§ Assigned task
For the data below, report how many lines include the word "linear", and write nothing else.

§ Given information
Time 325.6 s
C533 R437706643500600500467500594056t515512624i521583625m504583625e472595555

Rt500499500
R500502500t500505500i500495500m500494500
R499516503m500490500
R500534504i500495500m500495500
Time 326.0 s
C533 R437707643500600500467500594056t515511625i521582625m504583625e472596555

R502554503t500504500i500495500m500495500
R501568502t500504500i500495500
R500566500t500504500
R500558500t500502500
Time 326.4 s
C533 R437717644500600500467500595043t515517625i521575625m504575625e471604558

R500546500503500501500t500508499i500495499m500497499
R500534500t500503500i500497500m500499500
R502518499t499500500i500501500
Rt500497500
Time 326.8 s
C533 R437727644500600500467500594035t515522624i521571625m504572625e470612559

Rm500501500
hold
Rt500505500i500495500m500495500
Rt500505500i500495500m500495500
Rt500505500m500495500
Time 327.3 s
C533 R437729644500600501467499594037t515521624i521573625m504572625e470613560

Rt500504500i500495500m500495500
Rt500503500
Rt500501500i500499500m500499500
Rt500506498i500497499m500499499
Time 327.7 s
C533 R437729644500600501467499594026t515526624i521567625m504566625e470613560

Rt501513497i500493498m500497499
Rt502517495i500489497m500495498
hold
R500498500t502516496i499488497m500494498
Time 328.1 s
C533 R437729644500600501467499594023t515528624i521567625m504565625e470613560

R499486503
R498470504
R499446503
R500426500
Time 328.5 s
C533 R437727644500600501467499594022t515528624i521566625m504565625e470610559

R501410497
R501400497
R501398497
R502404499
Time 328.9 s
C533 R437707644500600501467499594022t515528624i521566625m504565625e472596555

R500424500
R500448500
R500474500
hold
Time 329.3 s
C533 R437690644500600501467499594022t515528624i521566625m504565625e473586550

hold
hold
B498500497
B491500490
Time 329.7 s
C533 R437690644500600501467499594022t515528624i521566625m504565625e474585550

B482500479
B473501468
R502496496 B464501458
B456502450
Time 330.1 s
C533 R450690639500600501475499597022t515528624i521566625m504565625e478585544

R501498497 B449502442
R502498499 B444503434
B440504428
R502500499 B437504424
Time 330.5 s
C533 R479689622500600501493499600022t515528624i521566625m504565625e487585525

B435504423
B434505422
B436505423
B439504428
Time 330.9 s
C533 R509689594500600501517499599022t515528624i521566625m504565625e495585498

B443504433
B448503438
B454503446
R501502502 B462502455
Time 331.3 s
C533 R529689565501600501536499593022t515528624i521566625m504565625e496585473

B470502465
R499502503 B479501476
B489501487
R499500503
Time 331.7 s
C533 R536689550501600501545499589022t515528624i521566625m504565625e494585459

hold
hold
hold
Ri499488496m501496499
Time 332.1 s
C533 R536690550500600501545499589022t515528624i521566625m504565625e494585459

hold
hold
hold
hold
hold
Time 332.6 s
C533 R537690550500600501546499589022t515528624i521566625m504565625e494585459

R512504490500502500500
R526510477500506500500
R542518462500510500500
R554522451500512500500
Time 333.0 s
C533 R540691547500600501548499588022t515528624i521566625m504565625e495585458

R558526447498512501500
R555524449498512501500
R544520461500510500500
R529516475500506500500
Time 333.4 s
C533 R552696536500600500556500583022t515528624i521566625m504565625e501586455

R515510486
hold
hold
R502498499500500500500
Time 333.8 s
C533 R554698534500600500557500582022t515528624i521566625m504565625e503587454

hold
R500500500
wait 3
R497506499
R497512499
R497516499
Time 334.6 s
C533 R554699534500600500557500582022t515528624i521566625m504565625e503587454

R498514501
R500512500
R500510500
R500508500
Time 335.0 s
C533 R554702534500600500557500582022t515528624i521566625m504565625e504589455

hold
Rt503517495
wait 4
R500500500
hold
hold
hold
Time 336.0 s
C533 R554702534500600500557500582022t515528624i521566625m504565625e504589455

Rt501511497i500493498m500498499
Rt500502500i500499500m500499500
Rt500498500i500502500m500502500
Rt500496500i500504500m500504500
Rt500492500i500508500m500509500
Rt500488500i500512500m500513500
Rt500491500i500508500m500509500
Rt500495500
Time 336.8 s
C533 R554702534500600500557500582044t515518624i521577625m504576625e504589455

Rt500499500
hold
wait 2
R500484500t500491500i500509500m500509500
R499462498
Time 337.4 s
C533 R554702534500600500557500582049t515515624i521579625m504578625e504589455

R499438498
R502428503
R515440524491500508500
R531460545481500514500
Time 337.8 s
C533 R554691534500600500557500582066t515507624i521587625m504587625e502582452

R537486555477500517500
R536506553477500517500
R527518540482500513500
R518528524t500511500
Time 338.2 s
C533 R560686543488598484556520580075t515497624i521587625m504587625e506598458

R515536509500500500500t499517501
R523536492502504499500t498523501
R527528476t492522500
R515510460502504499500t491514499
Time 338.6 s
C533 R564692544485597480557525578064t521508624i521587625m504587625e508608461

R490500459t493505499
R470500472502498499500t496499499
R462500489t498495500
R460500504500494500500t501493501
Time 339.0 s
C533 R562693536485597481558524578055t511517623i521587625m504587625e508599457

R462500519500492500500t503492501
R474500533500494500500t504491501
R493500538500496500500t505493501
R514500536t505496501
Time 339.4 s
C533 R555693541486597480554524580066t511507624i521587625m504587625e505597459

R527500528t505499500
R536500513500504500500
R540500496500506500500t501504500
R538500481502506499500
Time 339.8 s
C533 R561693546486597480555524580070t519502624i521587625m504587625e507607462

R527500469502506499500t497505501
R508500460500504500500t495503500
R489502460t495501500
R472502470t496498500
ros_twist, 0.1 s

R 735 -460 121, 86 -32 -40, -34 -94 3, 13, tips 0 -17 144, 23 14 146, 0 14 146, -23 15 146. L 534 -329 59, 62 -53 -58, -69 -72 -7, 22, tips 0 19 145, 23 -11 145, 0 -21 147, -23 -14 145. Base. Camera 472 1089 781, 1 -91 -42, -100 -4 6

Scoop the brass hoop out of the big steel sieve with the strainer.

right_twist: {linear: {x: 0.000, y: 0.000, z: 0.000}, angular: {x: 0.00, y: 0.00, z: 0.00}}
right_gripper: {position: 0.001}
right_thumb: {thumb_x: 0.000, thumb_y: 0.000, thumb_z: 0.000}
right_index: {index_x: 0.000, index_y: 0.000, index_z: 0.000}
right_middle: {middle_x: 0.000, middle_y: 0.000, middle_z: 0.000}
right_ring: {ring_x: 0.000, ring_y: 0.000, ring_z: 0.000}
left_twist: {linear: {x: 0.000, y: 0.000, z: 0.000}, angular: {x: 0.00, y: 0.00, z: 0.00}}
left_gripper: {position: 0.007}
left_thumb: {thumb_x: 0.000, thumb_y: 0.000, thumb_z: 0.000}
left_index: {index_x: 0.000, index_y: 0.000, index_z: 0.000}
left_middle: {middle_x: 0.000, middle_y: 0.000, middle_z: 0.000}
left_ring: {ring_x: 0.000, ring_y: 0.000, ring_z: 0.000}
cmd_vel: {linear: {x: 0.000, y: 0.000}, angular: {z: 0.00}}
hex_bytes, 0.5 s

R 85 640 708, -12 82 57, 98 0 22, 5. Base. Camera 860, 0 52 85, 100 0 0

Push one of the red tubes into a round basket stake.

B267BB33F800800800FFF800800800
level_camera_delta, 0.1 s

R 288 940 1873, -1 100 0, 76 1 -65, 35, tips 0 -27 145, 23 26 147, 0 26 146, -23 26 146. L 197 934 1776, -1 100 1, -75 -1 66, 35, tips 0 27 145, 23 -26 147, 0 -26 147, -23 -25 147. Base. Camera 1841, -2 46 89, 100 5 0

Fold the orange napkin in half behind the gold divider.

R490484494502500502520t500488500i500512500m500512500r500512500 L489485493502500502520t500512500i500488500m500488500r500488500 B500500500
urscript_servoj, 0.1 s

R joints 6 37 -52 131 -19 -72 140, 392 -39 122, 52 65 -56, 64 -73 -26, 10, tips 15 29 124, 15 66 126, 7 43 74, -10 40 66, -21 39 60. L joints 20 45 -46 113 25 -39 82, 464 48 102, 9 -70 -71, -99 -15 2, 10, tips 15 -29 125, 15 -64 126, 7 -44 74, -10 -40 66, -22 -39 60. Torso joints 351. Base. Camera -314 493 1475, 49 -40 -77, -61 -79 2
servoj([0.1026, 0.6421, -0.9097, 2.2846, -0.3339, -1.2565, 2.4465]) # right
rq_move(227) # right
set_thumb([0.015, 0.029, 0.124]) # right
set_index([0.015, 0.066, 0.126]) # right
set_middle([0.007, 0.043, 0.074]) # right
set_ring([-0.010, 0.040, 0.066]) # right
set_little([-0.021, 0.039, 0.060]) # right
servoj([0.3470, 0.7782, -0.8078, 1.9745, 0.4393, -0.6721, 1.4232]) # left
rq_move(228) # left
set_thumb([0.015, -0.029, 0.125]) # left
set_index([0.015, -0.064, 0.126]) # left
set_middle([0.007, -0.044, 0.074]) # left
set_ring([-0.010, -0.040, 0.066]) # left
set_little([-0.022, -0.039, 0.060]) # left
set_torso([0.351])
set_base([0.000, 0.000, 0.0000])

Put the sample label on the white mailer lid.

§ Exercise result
3